Magnetic Ring Could Launch Satellites, Weapons

MattSparkes writes, "A new study funded by the US Air Force has suggested a cheaper method of sending satellites (possibly missile weapons) into orbit. A 2-km-wide ring of superconducting magnets would contain and propel a payload, accelerating it over a period of hours, before suddenly flinging the satellite into space at 23 times the speed of sound. The satellites would be engineered to withstand the g-forces encountered (2,000 g), and be cased in an aerodynamic shell. A two-year study has been commisioned and will begin within a few weeks at LaunchPoint Technologies in Goleta, California." New Scientist points out that if such a launch ring were built, it would instantly become "one of the most important targets on the planet."

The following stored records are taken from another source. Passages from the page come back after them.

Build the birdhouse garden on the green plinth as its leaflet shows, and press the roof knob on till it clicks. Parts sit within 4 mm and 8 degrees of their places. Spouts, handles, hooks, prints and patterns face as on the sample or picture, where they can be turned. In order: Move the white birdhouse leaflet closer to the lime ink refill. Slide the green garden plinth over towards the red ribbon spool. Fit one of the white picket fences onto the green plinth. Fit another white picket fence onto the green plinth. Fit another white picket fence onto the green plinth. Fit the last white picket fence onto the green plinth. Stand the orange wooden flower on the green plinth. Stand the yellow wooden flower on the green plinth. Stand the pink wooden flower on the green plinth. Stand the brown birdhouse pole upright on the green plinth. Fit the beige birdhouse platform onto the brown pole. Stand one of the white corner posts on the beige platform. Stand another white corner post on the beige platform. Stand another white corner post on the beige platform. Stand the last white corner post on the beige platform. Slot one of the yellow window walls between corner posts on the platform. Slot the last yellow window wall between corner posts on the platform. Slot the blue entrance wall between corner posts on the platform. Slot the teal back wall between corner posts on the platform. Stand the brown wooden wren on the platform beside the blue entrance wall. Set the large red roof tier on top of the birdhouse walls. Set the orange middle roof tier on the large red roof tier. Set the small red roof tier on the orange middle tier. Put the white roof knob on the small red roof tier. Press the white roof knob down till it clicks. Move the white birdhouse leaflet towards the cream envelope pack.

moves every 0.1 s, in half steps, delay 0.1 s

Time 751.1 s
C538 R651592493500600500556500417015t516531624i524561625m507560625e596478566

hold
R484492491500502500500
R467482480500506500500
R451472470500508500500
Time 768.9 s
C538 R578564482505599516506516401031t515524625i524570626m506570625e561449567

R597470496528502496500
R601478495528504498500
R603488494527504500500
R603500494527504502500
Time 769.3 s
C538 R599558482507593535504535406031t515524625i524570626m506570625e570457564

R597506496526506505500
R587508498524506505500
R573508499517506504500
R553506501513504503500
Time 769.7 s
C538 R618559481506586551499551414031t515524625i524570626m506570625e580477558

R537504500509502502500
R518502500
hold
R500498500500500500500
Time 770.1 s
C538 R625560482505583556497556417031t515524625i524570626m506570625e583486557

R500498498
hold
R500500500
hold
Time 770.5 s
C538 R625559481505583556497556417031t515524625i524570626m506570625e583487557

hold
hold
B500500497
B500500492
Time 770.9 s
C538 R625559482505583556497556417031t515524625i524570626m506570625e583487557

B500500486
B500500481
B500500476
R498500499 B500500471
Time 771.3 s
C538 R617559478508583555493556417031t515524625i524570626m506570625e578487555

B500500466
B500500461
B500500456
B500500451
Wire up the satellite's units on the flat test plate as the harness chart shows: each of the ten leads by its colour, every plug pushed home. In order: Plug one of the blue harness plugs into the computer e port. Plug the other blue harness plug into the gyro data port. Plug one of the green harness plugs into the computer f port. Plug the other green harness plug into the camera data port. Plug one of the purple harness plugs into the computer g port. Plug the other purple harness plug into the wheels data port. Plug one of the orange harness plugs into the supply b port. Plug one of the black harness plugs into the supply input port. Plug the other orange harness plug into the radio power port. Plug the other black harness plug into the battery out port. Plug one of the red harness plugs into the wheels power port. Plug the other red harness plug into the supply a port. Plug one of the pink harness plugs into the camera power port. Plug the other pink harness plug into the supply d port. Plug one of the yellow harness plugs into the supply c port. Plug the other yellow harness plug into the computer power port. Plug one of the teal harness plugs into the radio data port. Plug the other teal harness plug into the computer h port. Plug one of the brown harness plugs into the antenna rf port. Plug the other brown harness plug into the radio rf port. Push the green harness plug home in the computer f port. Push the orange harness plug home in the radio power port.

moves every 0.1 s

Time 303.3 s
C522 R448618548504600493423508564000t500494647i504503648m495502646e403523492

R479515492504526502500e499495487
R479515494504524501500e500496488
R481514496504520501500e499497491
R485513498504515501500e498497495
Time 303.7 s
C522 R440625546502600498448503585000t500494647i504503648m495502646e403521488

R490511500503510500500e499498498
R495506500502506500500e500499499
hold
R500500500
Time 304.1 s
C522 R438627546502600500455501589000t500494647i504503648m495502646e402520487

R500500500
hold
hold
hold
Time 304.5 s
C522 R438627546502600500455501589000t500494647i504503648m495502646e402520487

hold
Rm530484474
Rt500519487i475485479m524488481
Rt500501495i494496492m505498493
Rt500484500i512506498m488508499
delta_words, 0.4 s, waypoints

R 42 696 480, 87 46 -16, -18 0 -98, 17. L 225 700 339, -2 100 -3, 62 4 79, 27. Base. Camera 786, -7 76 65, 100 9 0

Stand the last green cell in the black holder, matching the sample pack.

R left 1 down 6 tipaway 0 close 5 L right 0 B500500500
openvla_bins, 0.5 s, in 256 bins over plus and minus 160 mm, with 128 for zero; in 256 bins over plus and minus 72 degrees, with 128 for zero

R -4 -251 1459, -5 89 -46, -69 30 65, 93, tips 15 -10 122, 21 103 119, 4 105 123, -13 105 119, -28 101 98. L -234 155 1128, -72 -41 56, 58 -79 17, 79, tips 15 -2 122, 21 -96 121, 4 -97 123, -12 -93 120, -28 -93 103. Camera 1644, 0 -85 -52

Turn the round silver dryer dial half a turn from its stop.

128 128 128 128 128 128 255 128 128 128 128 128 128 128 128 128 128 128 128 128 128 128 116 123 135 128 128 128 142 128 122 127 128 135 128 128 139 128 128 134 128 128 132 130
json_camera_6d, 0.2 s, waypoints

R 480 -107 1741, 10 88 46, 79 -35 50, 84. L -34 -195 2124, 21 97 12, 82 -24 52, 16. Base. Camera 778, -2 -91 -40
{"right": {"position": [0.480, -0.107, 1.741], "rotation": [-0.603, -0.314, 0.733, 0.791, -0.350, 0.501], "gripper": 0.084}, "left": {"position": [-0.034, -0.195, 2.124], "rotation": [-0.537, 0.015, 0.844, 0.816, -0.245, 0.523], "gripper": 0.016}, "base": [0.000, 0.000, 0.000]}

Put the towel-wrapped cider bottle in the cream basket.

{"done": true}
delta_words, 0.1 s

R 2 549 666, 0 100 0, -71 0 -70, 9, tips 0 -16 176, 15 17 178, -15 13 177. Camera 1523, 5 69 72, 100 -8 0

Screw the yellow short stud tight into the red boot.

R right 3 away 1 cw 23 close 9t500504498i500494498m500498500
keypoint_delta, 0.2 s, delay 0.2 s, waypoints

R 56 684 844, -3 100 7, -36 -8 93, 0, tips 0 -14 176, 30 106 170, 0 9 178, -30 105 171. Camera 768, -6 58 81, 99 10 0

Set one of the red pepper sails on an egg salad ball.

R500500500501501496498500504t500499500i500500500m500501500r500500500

"Moon is a Harsh Mistress" anybody??

[Churla]

Am I the only one seeing the parallel?

Re:"Moon is a Harsh Mistress" anybody??

[Bob-taro]

Just fill the passenger compartment (and passenger's lungs) with an 02 saturated liquid and accelleration ceases to be an issue.

Sounds good at first, but look what happens in a lab centrifuge -- you'd probably wind up with all your tissues separated into layers of equal density (with the "O2 saturated liquid" somewhere in the middle)!

Re:"Moon is a Harsh Mistress" anybody??

[doctor_nation]

I was at a presentation last week by the guys in this article.

The track design is based on particle colliders, so the entire thing is evacuated. Part of it is a rough vacuum and part is a hard vaccum (the actual track). The rough vacuum is because they have to limit thermal transfer to their super-cooled superconducting magnets.

The acceleration is actually not linear- it's radial. Going around a 2km track at 10km/s has some hefty acceleration associated with it. When ejected into the atmosphere, the projectile shouldn't immediately slow a great deal, although it will lose a lot of momentum before leaving the atmosphere. The design is a very long and skinny cone, to reduce thermal heating and drag force.

The best thing about this design for a launcher is that it doesn't require a lot of instantaneous power, unlike a linear accelerator. You can accelerate slowly.

Also, did anyone else immediately think of Xenogears when they saw this?

Re:"Moon is a Harsh Mistress" anybody??

[theshowmecanuck]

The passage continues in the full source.